Va bene Charles, però avrei bisogno di cambiarmi, non hai qualcosa da prestarmi?
Sai, finora non ho mai portato abbigliamento femminile, chissà forse un domani! Se vuoi ti posso dare un paio di jeans e una maglietta, vedo che porti più o meno la mia stessa taglia, l’altezza è uguale
le risposi ironicamente.
Ok, ti ringrazio. Ora vado in bagno, mi cambio e andiamo.
Le feci strada e le mostrai dove stava l’asciugamano e tutto il resto, poi chiamai il mio amico Giulio ma a casa sua il telefono suonava senza ottenere risposta. Peccato perché avrei voluto raccontargli la storia in cui mi ero trovato coinvolto senza un motivo apparente.
Giulio abitava ad una decina di chilometri da casa mia, l’avevo conosciuto sul treno appena arrivato in questa città, fu un incontro casuale, lavorava per le Ferrovie come controllore e quando mi si avvicinò ne approfittai per chiedergli se conosceva qualcuno che affittava stanze, giusto per avere il tempo di trovarmi una sistemazione più adeguata. Ci pensò un po’ e poi mi propose di condividere il suo appartamento e, vista l’insistenza, accettai. Da allora diventammo grandi amici.
Grazie a lui trovai anche un lavoro. Condivisi il suo appartamento per un paio di mesi, poi dovetti trasferirmi in questo monolocale visto che si era sposato.
Nonostante il matrimonio Giulio mi rimase molto vicino, mi riteneva suo fratello; Veronica, la sua consorte, era una donna meravigliosa in attesa di un bimbo, che sarebbe dovuto nascere in primavera.

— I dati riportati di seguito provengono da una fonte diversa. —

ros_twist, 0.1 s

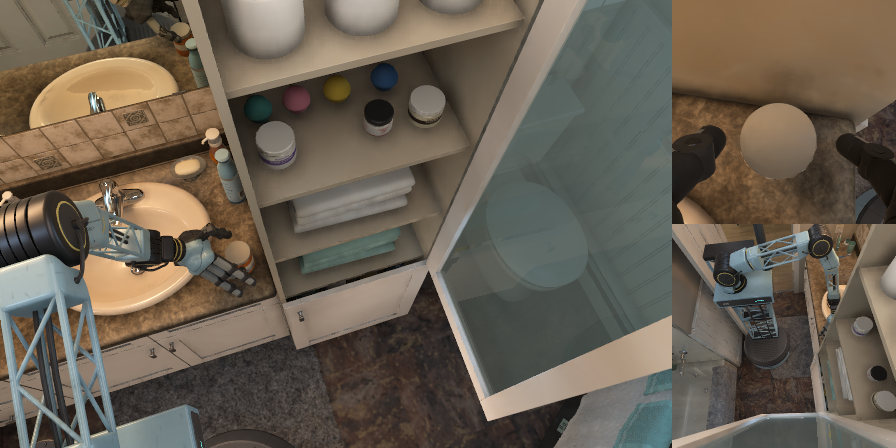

Il concepimento era avvenuto prima della loro unione ed erano proprio una bella coppia. Mi ricordo il giorno del loro matrimonio: pochi invitati, una cerimonia semplice e rapida; io feci da testimone e ciò mi lusingò parecchio.
Giulio e Veronica si erano conosciuti da bambini all’orfanotrofio, non mi raccontarono mai il perché della loro condizione, l’unica cosa che sapevo era che Veronica aveva un parente in Scozia che non volle mai conoscere; invece di Giulio non seppi nulla.
Ora Giulio era in trepidazione, oltre che in ansia, per la nascita di questo figlio, non ne vedeva l’ora anche se era un po’ preoccupato perché avevano ricoverato Veronica in ospedale a causa di giramenti di testa continui. Nulla di grave, si diceva, ma avevano preferito tenerla a riposo sotto stretto controllo medico.
Guardai l’orologio, erano già passati quindici minuti, mi avvicinai alla porta del bagno e le dissi: Aglaia hai finito? Si fa tardi e devo anche passare in ospedale a trovare una mia amica.
La tua ragazza?
mi sussurrò.
No, non sono fidanzato; è la moglie di un mio amico.
Poco dopo uscì dal bagno, rimasi qualche istante ad osservarla: era splendida ma per colpa della mia timidezza non ebbi il coraggio di dirglielo. Mi diressi frettolosamente verso la finestra, guardai il cielo, era nuvoloso.
Adesso andiamo al centro commerciale e chiediamo a qualche guardia se per caso ti riconosce, si ricorda di te o se ha trovato qualche documento che ti appartiene.
Uscimmo immediatamente e ci avviammo verso l’ipermercato; scendendo le scale incontrammo l’odiosa vicina di casa. Buongiorno signora
dissi forzatamente.
Non mi ascoltò neanche perché stava squadrando da capo a piedi Aglaia. Poi, con voce smorfiosa, disse: Buongiorno signorina, è per caso la nuova inquilina? Divide l’appartamento con questo signore?
La interruppi subito e scocciato le dissi: No signora, è solo una mia amica.